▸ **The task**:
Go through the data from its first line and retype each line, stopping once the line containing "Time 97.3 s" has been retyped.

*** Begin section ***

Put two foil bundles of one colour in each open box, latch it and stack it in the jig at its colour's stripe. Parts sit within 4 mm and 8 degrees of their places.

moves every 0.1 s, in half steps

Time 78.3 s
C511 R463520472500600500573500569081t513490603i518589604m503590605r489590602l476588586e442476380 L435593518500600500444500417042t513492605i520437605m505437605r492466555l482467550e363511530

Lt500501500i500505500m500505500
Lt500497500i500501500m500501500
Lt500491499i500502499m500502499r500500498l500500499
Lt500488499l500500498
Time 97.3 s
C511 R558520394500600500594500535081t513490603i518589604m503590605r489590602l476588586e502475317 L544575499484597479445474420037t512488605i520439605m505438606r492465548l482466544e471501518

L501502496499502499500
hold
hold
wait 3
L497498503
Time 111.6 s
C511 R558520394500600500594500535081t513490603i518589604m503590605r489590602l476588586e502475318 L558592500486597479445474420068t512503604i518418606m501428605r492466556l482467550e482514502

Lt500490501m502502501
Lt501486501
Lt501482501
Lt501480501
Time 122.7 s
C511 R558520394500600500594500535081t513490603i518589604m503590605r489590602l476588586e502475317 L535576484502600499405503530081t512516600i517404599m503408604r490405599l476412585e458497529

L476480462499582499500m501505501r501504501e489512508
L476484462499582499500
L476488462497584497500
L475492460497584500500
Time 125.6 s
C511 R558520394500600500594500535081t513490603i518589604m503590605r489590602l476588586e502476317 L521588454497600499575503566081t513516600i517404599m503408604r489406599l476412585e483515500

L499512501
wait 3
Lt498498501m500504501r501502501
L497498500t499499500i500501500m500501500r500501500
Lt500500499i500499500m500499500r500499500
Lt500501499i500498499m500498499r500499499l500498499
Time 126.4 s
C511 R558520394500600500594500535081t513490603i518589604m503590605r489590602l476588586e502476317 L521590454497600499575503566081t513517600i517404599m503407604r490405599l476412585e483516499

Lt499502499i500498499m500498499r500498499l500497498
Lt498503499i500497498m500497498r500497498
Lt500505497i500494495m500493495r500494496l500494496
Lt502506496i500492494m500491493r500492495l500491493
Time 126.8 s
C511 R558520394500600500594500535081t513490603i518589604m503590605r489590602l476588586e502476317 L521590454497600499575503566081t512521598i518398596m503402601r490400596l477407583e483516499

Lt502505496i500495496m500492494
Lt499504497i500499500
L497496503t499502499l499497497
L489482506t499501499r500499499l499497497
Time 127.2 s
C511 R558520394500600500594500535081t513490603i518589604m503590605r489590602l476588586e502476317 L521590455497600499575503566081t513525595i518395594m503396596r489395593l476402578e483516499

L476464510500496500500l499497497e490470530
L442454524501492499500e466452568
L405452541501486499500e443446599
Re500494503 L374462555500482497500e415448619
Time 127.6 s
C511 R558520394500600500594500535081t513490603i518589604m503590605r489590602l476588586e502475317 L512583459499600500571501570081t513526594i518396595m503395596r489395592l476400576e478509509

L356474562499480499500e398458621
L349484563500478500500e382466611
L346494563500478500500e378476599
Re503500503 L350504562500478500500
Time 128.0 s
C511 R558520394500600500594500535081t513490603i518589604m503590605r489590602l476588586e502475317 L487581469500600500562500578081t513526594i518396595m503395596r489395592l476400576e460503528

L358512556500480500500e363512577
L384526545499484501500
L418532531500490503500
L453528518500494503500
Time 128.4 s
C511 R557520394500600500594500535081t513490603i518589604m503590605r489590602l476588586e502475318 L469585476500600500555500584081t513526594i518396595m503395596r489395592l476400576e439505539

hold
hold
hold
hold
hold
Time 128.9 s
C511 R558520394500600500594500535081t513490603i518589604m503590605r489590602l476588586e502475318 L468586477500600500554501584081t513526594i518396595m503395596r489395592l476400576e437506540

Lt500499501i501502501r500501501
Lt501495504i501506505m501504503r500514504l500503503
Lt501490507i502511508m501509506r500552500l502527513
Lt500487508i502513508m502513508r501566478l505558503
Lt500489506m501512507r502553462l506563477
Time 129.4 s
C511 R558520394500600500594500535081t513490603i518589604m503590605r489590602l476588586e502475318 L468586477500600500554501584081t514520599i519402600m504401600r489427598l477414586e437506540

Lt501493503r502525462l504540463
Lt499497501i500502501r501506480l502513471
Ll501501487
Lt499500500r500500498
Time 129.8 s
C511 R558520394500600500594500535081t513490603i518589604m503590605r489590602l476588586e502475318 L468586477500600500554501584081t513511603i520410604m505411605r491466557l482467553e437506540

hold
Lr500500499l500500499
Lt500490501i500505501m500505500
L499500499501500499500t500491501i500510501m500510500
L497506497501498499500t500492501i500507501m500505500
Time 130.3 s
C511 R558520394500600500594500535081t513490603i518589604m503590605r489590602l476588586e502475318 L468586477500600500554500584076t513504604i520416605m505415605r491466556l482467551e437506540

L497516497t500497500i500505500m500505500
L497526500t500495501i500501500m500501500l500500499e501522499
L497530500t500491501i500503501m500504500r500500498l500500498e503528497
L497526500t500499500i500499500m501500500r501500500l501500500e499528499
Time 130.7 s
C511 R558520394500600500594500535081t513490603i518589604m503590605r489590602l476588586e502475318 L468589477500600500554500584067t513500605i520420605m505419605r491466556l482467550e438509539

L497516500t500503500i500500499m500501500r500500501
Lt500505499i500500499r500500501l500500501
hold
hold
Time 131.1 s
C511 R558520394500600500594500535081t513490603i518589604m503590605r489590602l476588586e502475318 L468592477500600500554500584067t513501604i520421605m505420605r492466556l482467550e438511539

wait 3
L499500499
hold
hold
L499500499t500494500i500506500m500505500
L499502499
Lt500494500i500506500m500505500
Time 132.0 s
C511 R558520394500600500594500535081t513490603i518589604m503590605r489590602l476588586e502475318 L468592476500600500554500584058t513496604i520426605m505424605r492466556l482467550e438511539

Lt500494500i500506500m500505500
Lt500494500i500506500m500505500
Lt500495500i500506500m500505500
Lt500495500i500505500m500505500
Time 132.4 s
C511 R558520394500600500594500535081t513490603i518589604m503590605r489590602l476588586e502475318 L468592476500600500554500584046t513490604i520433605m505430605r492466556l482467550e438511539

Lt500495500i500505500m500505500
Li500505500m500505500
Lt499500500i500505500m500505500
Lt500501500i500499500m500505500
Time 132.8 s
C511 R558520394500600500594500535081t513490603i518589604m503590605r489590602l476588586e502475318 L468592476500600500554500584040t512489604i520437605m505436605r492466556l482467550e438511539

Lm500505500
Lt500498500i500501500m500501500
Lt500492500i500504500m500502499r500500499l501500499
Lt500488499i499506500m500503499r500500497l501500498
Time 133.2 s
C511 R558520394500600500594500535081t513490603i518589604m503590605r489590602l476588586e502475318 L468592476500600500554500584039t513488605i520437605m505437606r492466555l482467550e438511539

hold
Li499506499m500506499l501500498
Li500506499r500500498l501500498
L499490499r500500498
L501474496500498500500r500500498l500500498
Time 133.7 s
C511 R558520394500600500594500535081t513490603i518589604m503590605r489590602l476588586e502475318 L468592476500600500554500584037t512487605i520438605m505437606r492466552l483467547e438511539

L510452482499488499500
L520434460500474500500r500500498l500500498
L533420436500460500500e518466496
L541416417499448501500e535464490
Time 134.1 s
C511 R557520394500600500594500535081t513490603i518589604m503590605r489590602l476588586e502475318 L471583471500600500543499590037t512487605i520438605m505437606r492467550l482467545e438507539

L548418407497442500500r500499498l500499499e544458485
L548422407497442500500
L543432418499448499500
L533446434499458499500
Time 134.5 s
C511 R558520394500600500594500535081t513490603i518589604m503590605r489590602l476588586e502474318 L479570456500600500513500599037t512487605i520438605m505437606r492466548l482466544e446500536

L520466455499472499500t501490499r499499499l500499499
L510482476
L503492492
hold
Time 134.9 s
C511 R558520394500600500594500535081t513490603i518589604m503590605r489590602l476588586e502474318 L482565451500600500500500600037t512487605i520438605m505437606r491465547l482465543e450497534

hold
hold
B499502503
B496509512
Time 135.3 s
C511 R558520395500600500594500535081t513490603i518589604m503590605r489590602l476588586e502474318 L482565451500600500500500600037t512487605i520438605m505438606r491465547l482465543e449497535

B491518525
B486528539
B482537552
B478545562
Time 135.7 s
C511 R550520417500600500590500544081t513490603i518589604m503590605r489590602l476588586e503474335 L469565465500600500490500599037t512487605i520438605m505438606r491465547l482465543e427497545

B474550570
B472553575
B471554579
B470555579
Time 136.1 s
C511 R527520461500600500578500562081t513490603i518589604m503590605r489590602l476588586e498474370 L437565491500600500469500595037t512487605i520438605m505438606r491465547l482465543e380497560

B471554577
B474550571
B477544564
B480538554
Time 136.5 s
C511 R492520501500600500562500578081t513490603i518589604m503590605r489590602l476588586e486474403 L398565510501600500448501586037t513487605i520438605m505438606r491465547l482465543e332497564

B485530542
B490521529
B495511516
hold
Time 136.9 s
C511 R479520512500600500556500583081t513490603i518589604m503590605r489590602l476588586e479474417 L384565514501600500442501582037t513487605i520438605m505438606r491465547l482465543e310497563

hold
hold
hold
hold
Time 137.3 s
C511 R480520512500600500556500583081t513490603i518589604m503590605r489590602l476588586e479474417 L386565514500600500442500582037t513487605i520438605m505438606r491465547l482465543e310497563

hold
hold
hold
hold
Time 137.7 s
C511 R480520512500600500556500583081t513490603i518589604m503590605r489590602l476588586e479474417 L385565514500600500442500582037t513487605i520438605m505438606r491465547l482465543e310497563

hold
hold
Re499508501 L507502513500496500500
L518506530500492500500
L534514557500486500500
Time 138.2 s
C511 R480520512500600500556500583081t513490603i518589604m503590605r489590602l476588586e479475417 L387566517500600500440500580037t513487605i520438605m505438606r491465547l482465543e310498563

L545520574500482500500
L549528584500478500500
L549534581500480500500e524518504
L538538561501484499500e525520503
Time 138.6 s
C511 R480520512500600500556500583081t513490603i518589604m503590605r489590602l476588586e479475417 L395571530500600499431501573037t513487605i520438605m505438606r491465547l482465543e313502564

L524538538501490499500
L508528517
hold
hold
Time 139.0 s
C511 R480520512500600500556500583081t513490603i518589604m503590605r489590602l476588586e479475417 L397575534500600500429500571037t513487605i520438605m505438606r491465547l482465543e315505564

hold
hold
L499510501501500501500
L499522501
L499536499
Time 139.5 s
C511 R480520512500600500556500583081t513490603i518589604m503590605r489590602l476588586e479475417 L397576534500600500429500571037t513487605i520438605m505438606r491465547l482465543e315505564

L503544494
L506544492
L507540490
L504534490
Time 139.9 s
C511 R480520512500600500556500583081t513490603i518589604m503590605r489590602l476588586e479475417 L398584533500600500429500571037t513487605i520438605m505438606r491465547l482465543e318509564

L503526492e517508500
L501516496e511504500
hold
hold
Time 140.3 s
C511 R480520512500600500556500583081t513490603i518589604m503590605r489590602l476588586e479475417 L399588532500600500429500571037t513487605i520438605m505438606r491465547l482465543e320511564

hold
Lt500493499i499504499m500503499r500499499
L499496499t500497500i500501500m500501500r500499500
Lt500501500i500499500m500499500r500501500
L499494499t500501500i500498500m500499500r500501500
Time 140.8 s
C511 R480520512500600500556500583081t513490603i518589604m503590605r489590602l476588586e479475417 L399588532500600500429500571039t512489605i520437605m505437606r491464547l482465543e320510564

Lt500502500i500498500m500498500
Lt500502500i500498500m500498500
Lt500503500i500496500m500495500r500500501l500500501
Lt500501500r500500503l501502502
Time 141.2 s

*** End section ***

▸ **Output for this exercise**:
Put two foil bundles of one colour in each open box, latch it and stack it in the jig at its colour's stripe. Parts sit within 4 mm and 8 degrees of their places.

moves every 0.1 s, in half steps

Time 78.3 s
C511 R463520472500600500573500569081t513490603i518589604m503590605r489590602l476588586e442476380 L435593518500600500444500417042t513492605i520437605m505437605r492466555l482467550e363511530

Lt500501500i500505500m500505500
Lt500497500i500501500m500501500
Lt500491499i500502499m500502499r500500498l500500499
Lt500488499l500500498
Time 97.3 s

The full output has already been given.